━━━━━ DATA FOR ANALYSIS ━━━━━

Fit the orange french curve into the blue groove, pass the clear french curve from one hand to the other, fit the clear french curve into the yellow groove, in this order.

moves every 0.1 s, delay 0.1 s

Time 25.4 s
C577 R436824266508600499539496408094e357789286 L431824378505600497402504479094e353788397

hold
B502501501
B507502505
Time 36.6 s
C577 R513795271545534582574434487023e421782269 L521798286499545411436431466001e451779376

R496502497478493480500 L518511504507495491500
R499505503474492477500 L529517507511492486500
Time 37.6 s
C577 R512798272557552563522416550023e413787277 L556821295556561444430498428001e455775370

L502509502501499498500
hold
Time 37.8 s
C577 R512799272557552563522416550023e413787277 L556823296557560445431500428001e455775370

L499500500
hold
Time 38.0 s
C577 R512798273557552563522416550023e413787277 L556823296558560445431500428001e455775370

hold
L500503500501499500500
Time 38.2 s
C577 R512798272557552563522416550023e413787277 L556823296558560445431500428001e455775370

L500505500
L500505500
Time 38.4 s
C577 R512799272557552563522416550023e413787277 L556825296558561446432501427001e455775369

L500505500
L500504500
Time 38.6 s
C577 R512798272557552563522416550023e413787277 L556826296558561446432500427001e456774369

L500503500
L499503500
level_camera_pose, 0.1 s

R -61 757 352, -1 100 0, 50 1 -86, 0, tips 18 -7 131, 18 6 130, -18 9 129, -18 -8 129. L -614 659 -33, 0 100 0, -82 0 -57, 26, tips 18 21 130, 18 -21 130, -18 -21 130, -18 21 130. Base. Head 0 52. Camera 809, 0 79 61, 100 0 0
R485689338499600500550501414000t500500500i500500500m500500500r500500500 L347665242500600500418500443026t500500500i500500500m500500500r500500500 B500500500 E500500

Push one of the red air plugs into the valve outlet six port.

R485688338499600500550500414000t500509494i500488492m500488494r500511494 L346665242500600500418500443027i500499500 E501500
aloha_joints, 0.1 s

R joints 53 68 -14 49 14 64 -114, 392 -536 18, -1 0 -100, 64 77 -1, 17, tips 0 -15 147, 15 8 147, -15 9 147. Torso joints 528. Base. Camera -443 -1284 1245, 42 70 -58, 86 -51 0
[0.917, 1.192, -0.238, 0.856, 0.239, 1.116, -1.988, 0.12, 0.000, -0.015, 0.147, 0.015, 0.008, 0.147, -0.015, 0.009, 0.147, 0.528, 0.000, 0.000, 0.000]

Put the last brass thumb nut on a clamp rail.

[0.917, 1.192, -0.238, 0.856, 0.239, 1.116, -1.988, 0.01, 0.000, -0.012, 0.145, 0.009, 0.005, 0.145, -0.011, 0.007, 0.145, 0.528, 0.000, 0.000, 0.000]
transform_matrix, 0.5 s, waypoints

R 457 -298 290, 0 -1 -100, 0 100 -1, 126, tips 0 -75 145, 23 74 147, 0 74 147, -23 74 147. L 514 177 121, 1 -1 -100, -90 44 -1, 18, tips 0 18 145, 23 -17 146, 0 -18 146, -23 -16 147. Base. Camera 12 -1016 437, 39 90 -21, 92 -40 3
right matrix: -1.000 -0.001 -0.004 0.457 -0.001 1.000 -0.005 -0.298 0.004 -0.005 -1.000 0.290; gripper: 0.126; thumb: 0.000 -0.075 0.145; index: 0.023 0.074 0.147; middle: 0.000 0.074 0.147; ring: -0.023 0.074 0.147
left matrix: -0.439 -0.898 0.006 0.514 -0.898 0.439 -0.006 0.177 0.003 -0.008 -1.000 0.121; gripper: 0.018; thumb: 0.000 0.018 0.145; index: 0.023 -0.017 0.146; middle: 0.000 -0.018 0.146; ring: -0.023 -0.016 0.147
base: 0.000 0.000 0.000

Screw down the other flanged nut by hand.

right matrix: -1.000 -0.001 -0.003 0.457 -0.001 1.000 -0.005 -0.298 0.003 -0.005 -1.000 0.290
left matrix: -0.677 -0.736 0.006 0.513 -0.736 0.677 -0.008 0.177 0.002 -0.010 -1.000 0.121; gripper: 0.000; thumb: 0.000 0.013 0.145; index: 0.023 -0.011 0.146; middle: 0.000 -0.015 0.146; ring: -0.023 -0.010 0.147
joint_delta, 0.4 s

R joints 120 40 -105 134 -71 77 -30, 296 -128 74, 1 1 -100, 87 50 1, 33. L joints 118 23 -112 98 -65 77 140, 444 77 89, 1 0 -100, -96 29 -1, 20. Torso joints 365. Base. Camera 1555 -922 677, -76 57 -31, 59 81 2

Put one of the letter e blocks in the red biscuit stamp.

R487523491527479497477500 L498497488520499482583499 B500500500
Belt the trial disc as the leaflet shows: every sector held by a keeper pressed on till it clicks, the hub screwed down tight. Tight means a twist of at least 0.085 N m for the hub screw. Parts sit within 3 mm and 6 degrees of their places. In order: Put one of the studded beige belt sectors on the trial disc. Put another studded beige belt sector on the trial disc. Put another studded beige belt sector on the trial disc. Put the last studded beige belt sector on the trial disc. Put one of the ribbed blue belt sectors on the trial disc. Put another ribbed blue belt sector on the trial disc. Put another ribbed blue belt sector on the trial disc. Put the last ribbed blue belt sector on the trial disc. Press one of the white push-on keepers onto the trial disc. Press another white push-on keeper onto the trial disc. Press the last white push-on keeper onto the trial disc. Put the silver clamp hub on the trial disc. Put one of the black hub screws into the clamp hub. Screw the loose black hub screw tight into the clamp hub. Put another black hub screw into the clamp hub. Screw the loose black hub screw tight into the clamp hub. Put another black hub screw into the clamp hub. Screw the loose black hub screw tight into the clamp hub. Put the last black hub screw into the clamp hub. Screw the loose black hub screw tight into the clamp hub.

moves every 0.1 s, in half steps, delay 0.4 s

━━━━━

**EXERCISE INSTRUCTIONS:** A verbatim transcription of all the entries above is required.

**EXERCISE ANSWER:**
Fit the orange french curve into the blue groove, pass the clear french curve from one hand to the other, fit the clear french curve into the yellow groove, in this order.

moves every 0.1 s, delay 0.1 s

Time 25.4 s
C577 R436824266508600499539496408094e357789286 L431824378505600497402504479094e353788397

hold
B502501501
B507502505
Time 36.6 s
C577 R513795271545534582574434487023e421782269 L521798286499545411436431466001e451779376

R496502497478493480500 L518511504507495491500
R499505503474492477500 L529517507511492486500
Time 37.6 s
C577 R512798272557552563522416550023e413787277 L556821295556561444430498428001e455775370

L502509502501499498500
hold
Time 37.8 s
C577 R512799272557552563522416550023e413787277 L556823296557560445431500428001e455775370

L499500500
hold
Time 38.0 s
C577 R512798273557552563522416550023e413787277 L556823296558560445431500428001e455775370

hold
L500503500501499500500
Time 38.2 s
C577 R512798272557552563522416550023e413787277 L556823296558560445431500428001e455775370

L500505500
L500505500
Time 38.4 s
C577 R512799272557552563522416550023e413787277 L556825296558561446432501427001e455775369

L500505500
L500504500
Time 38.6 s
C577 R512798272557552563522416550023e413787277 L556826296558561446432500427001e456774369

L500503500
L499503500
level_camera_pose, 0.1 s

R -61 757 352, -1 100 0, 50 1 -86, 0, tips 18 -7 131, 18 6 130, -18 9 129, -18 -8 129. L -614 659 -33, 0 100 0, -82 0 -57, 26, tips 18 21 130, 18 -21 130, -18 -21 130, -18 21 130. Base. Head 0 52. Camera 809, 0 79 61, 100 0 0
R485689338499600500550501414000t500500500i500500500m500500500r500500500 L347665242500600500418500443026t500500500i500500500m500500500r500500500 B500500500 E500500

Push one of the red air plugs into the valve outlet six port.

R485688338499600500550500414000t500509494i500488492m500488494r500511494 L346665242500600500418500443027i500499500 E501500
aloha_joints, 0.1 s

R joints 53 68 -14 49 14 64 -114, 392 -536 18, -1 0 -100, 64 77 -1, 17, tips 0 -15 147, 15 8 147, -15 9 147. Torso joints 528. Base. Camera -443 -1284 1245, 42 70 -58, 86 -51 0
[0.917, 1.192, -0.238, 0.856, 0.239, 1.116, -1.988, 0.12, 0.000, -0.015, 0.147, 0.015, 0.008, 0.147, -0.015, 0.009, 0.147, 0.528, 0.000, 0.000, 0.000]

Put the last brass thumb nut on a clamp rail.

[0.917, 1.192, -0.238, 0.856, 0.239, 1.116, -1.988, 0.01, 0.000, -0.012, 0.145, 0.009, 0.005, 0.145, -0.011, 0.007, 0.145, 0.528, 0.000, 0.000, 0.000]
transform_matrix, 0.5 s, waypoints

R 457 -298 290, 0 -1 -100, 0 100 -1, 126, tips 0 -75 145, 23 74 147, 0 74 147, -23 74 147. L 514 177 121, 1 -1 -100, -90 44 -1, 18, tips 0 18 145, 23 -17 146, 0 -18 146, -23 -16 147. Base. Camera 12 -1016 437, 39 90 -21, 92 -40 3
right matrix: -1.000 -0.001 -0.004 0.457 -0.001 1.000 -0.005 -0.298 0.004 -0.005 -1.000 0.290; gripper: 0.126; thumb: 0.000 -0.075 0.145; index: 0.023 0.074 0.147; middle: 0.000 0.074 0.147; ring: -0.023 0.074 0.147
left matrix: -0.439 -0.898 0.006 0.514 -0.898 0.439 -0.006 0.177 0.003 -0.008 -1.000 0.121; gripper: 0.018; thumb: 0.000 0.018 0.145; index: 0.023 -0.017 0.146; middle: 0.000 -0.018 0.146; ring: -0.023 -0.016 0.147
base: 0.000 0.000 0.000

Screw down the other flanged nut by hand.

right matrix: -1.000 -0.001 -0.003 0.457 -0.001 1.000 -0.005 -0.298 0.003 -0.005 -1.000 0.290
left matrix: -0.677 -0.736 0.006 0.513 -0.736 0.677 -0.008 0.177 0.002 -0.010 -1.000 0.121; gripper: 0.000; thumb: 0.000 0.013 0.145; index: 0.023 -0.011 0.146; middle: 0.000 -0.015 0.146; ring: -0.023 -0.010 0.147
joint_delta, 0.4 s

R joints 120 40 -105 134 -71 77 -30, 296 -128 74, 1 1 -100, 87 50 1, 33. L joints 118 23 -112 98 -65 77 140, 444 77 89, 1 0 -100, -96 29 -1, 20. Torso joints 365. Base. Camera 1555 -922 677, -76 57 -31, 59 81 2

Put one of the letter e blocks in the red biscuit stamp.

R487523491527479497477500 L498497488520499482583499 B500500500
Belt the trial disc as the leaflet shows: every sector held by a keeper pressed on till it clicks, the hub screwed down tight. Tight means a twist of at least 0.085 N m for the hub screw. Parts sit within 3 mm and 6 degrees of their places. In order: Put one of the studded beige belt sectors on the trial disc. Put another studded beige belt sector on the trial disc. Put another studded beige belt sector on the trial disc. Put the last studded beige belt sector on the trial disc. Put one of the ribbed blue belt sectors on the trial disc. Put another ribbed blue belt sector on the trial disc. Put another ribbed blue belt sector on the trial disc. Put the last ribbed blue belt sector on the trial disc. Press one of the white push-on keepers onto the trial disc. Press another white push-on keeper onto the trial disc. Press the last white push-on keeper onto the trial disc. Put the silver clamp hub on the trial disc. Put one of the black hub screws into the clamp hub. Screw the loose black hub screw tight into the clamp hub. Put another black hub screw into the clamp hub. Screw the loose black hub screw tight into the clamp hub. Put another black hub screw into the clamp hub. Screw the loose black hub screw tight into the clamp hub. Put the last black hub screw into the clamp hub. Screw the loose black hub screw tight into the clamp hub.

moves every 0.1 s, in half steps, delay 0.4 s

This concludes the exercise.